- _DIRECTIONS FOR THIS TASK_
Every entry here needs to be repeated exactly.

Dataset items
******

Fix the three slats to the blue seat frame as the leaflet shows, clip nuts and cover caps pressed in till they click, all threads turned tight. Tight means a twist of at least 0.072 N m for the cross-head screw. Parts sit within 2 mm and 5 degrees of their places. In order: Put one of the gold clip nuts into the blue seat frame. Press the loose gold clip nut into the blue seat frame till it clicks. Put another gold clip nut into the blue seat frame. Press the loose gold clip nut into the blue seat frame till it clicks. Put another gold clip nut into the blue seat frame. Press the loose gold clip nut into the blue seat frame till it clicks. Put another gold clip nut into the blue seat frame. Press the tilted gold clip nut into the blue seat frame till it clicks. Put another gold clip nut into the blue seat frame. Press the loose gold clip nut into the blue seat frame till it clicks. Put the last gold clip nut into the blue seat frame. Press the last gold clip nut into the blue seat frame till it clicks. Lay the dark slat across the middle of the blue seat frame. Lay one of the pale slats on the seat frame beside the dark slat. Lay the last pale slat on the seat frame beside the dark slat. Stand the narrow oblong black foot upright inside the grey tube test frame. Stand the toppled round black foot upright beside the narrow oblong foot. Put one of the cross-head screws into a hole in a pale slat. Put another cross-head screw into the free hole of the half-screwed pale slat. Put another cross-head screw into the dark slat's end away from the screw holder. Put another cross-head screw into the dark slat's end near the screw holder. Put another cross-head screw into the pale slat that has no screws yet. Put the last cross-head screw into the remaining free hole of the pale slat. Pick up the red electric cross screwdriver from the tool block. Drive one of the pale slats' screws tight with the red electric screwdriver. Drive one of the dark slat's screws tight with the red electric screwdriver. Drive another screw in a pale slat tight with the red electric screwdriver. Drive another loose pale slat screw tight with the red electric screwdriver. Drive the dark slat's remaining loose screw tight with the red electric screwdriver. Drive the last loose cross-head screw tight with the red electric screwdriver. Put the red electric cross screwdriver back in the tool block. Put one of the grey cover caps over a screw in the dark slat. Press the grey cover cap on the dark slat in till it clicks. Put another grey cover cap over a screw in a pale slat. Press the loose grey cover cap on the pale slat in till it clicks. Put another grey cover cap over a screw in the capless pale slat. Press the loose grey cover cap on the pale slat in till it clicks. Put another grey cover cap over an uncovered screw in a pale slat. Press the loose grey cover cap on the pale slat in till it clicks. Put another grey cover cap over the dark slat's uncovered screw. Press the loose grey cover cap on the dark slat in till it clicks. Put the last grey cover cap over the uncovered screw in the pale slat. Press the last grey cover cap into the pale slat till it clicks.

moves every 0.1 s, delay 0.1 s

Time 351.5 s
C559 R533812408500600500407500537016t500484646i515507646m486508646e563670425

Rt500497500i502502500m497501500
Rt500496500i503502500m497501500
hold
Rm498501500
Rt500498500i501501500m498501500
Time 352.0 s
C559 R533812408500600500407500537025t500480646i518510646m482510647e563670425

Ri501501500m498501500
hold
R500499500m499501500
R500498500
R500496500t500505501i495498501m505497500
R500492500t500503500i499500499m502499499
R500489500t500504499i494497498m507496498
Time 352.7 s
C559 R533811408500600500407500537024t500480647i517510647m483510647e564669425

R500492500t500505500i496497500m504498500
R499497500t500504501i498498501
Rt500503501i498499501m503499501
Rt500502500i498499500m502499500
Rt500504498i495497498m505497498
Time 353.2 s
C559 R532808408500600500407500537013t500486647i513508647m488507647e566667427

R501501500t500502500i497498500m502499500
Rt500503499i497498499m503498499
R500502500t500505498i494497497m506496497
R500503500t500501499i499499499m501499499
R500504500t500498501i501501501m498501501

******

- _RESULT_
Fix the three slats to the blue seat frame as the leaflet shows, clip nuts and cover caps pressed in till they click, all threads turned tight. Tight means a twist of at least 0.072 N m for the cross-head screw. Parts sit within 2 mm and 5 degrees of their places. In order: Put one of the gold clip nuts into the blue seat frame. Press the loose gold clip nut into the blue seat frame till it clicks. Put another gold clip nut into the blue seat frame. Press the loose gold clip nut into the blue seat frame till it clicks. Put another gold clip nut into the blue seat frame. Press the loose gold clip nut into the blue seat frame till it clicks. Put another gold clip nut into the blue seat frame. Press the tilted gold clip nut into the blue seat frame till it clicks. Put another gold clip nut into the blue seat frame. Press the loose gold clip nut into the blue seat frame till it clicks. Put the last gold clip nut into the blue seat frame. Press the last gold clip nut into the blue seat frame till it clicks. Lay the dark slat across the middle of the blue seat frame. Lay one of the pale slats on the seat frame beside the dark slat. Lay the last pale slat on the seat frame beside the dark slat. Stand the narrow oblong black foot upright inside the grey tube test frame. Stand the toppled round black foot upright beside the narrow oblong foot. Put one of the cross-head screws into a hole in a pale slat. Put another cross-head screw into the free hole of the half-screwed pale slat. Put another cross-head screw into the dark slat's end away from the screw holder. Put another cross-head screw into the dark slat's end near the screw holder. Put another cross-head screw into the pale slat that has no screws yet. Put the last cross-head screw into the remaining free hole of the pale slat. Pick up the red electric cross screwdriver from the tool block. Drive one of the pale slats' screws tight with the red electric screwdriver. Drive one of the dark slat's screws tight with the red electric screwdriver. Drive another screw in a pale slat tight with the red electric screwdriver. Drive another loose pale slat screw tight with the red electric screwdriver. Drive the dark slat's remaining loose screw tight with the red electric screwdriver. Drive the last loose cross-head screw tight with the red electric screwdriver. Put the red electric cross screwdriver back in the tool block. Put one of the grey cover caps over a screw in the dark slat. Press the grey cover cap on the dark slat in till it clicks. Put another grey cover cap over a screw in a pale slat. Press the loose grey cover cap on the pale slat in till it clicks. Put another grey cover cap over a screw in the capless pale slat. Press the loose grey cover cap on the pale slat in till it clicks. Put another grey cover cap over an uncovered screw in a pale slat. Press the loose grey cover cap on the pale slat in till it clicks. Put another grey cover cap over the dark slat's uncovered screw. Press the loose grey cover cap on the dark slat in till it clicks. Put the last grey cover cap over the uncovered screw in the pale slat. Press the last grey cover cap into the pale slat till it clicks.

moves every 0.1 s, delay 0.1 s

Time 351.5 s
C559 R533812408500600500407500537016t500484646i515507646m486508646e563670425

Rt500497500i502502500m497501500
Rt500496500i503502500m497501500
hold
Rm498501500
Rt500498500i501501500m498501500
Time 352.0 s
C559 R533812408500600500407500537025t500480646i518510646m482510647e563670425

Ri501501500m498501500
hold
R500499500m499501500
R500498500
R500496500t500505501i495498501m505497500
R500492500t500503500i499500499m502499499
R500489500t500504499i494497498m507496498
Time 352.7 s
C559 R533811408500600500407500537024t500480647i517510647m483510647e564669425

R500492500t500505500i496497500m504498500
R499497500t500504501i498498501
Rt500503501i498499501m503499501
Rt500502500i498499500m502499500
Rt500504498i495497498m505497498
Time 353.2 s
C559 R532808408500600500407500537013t500486647i513508647m488507647e566667427

R501501500t500502500i497498500m502499500
Rt500503499i497498499m503498499
R500502500t500505498i494497497m506496497
R500503500t500501499i499499499m501499499
R500504500t500498501i501501501m498501501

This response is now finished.